Webhooks getting 400 Error with Project VPS, Caddy and Cloudflare

1. The problem I’m having:

I have a Node.js application using LemonSqueezy webhooks that works perfectly in local environment and other hosting providers like fly.io. However, when deployed on my VPS using Caddy as reverse proxy with Cloudflare, the webhooks fail with a signature verification error. The error persists even when Cloudflare is paused, suggesting an issue with how the request body is being handled through Caddy. Error: ERR_CRYPTO_TIMING_SAFE_EQUAL_LENGTH occurs during webhook signature verification.

I don’t exactly know if this is a Caddy problem or not but weirdly enough even after extensive logging in my code none of them show up in my docker logs, and that is why i am here asking for your help.

I will be honest and say that this is my first time hosting a full web app on a VPS with Caddy and Cloudflare especially a one with payment integration so if i have made any mistake please be kind and help me through it, also ignore any minor issues in my post as this is my first time posting in the community here.

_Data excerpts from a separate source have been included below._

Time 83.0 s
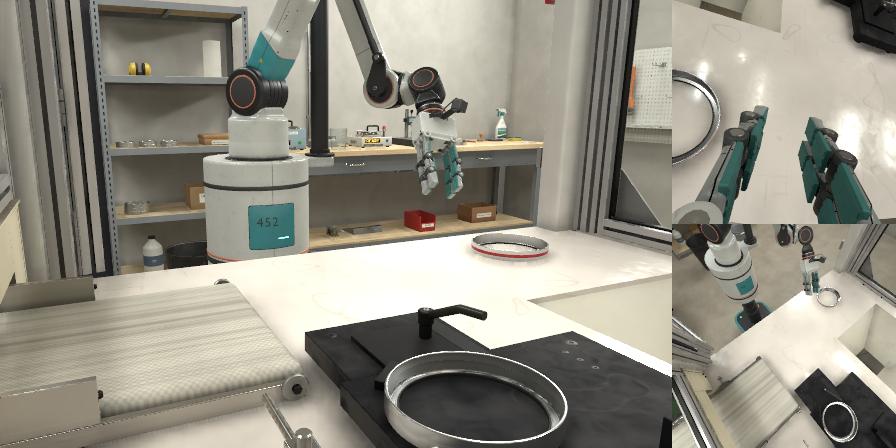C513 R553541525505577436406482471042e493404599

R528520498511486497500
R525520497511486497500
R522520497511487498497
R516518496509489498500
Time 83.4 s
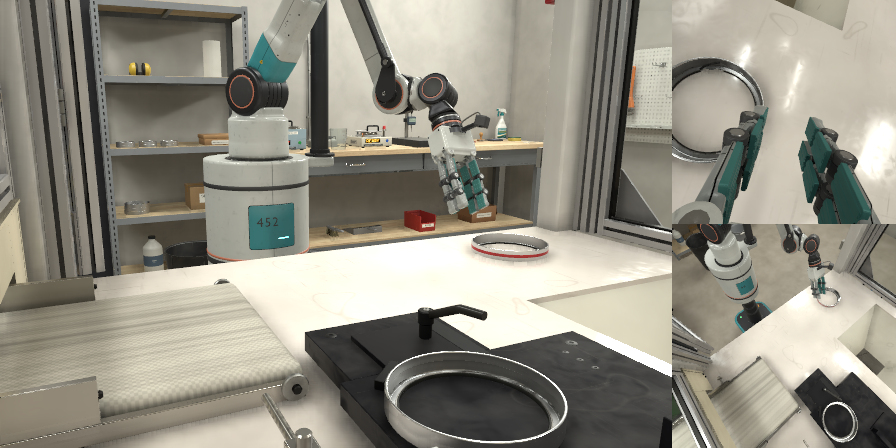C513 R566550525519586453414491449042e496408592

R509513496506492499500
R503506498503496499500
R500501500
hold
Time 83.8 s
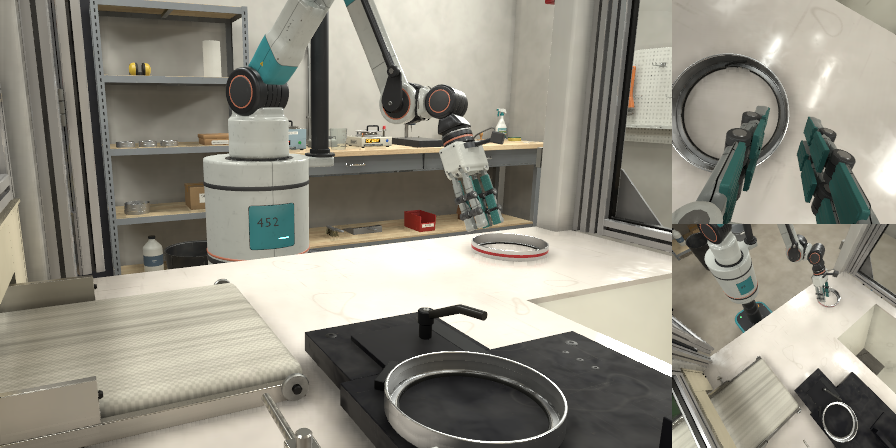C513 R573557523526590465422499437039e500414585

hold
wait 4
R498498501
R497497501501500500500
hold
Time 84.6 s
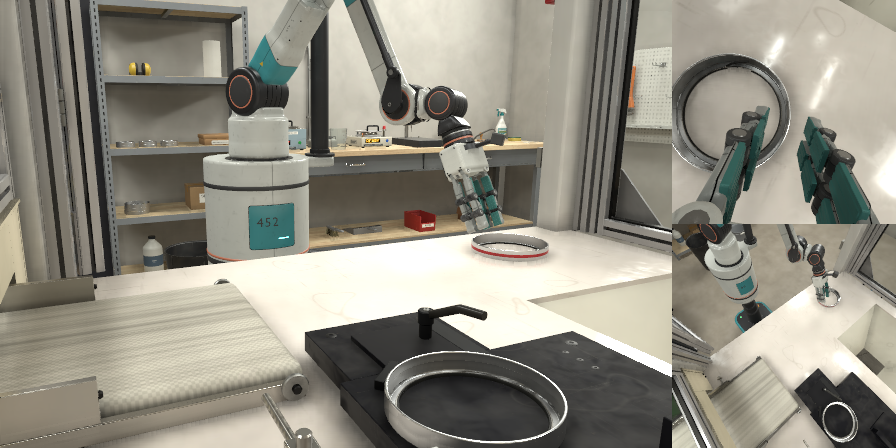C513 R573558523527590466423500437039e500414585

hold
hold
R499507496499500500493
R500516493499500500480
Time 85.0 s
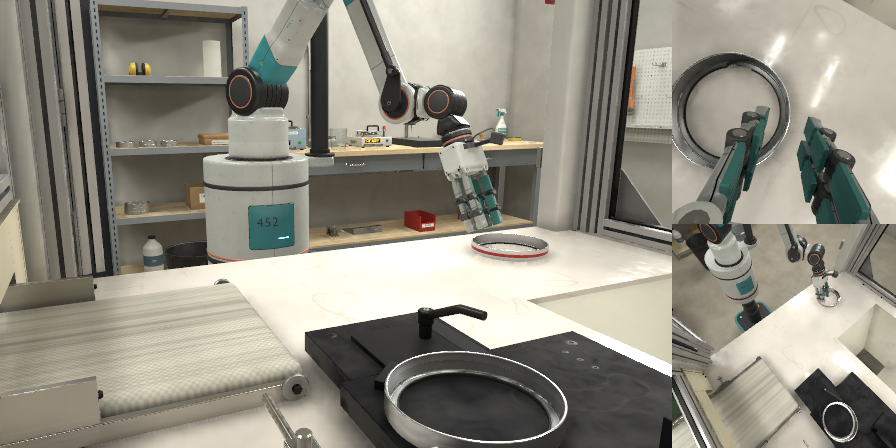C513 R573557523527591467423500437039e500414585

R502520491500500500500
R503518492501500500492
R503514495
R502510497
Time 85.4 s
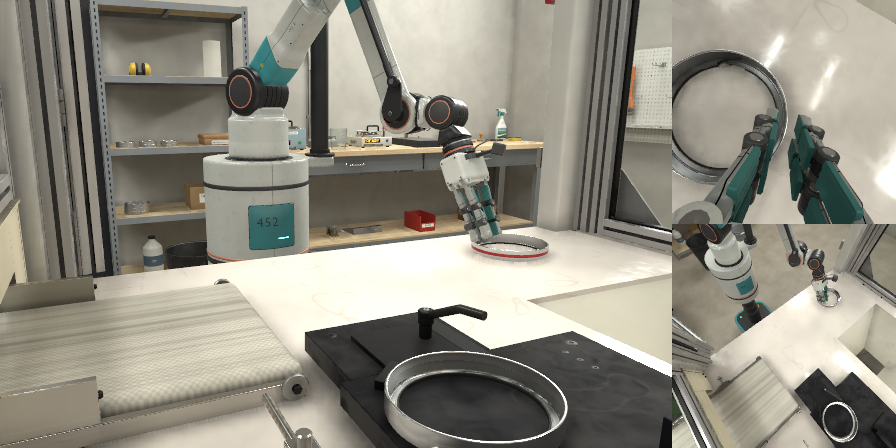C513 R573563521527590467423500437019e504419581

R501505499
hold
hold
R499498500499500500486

2. Error messages and/or full log output:

text

Webhook error: RangeError: Input buffers must have the same byte length
    at _paymentsWebhookfn (/app/src/payment/lemonSqueezy/webhook.ts:27:17)
    at <anonymous> (/app/build/server/src/routes/apis/index.ts:39:14)
    at <anonymous> (/app/out/sdk/server/utils.ts:26:11)
    at Layer.handle [as handle_request] (/app/build/server/node_modules/express/lib/router/layer.js:95:5)
    at next (/app/build/server/node_modules/express/lib/router/route.js:149:13)
    at /app/build/server/node_modules/body-parser/lib/read.js:137:5

3. Caddy version:

bash

Caddy v2.7.6

4. How I installed and ran Caddy:

a. System environment:

  • Ubuntu 22.04 LTS
  • Docker for containerization
  • Caddy as reverse proxy
  • Cloudflare for DNS and SSL

b. Command:

bash

docker run -d \
  --name myapp \
  --env-file .env.production \
  -p 127.0.0.1:3001:3001 \
  --network app-vps-network \
  myapp

c. Service/unit/compose file:

N/A - Using Docker directly

d. My complete Caddy config:

{
    auto_https off
}

myapp.com, www.myapp.com {
    encode gzip
    root * /home/username/webdevelopment/myapp/client
    try_files {path} /index.html
    file_server

    tls /home/username/webdevelopment/myapp/cloudflare-origin-cert.pem /home/username/webdevelopment/myapp/cloudflare-origin-key.pem

    log {
        output file /var/log/caddy/myapp_access.log
        format json
    }
}

api.myapp.com {
    @webhook {
        path /payments-webhook
        path /operations/*
    }

    handle @webhook {
        header Content-Type application/json
        header -Content-Encoding
        reverse_proxy localhost:3001 {
            header_up Host {http.request.host}
            header_up Content-Type application/json
            header_up X-Signature {http.request.header.X-Signature}
        }
    }
 handle {
        reverse_proxy localhost:3001
    }

    tls /home/username/webdevelopment/myapp/cloudflare-origin-cert.pem /home/username/webdevelopment/myapp/cloudflare-origin-key.pem

    log {
        output file /var/log/caddy/api_access.log
        format json
        level DEBUG
    }
}

bot.myapp.com {
    reverse_proxy localhost:3000

    tls /home/username/webdevelopment/myapp/cloudflare-origin-cert.pem /home/username/webdevelopment/myapp/cloudflare-origin-key.pem

    log {
        output file /var/log/caddy/bot_access.log
        format json
    }
}

5. Links to relevant resources:

Please use the latest version, v2.8.4.

You don’t need these, it’s redundant. Caddy already passes through headers as-is.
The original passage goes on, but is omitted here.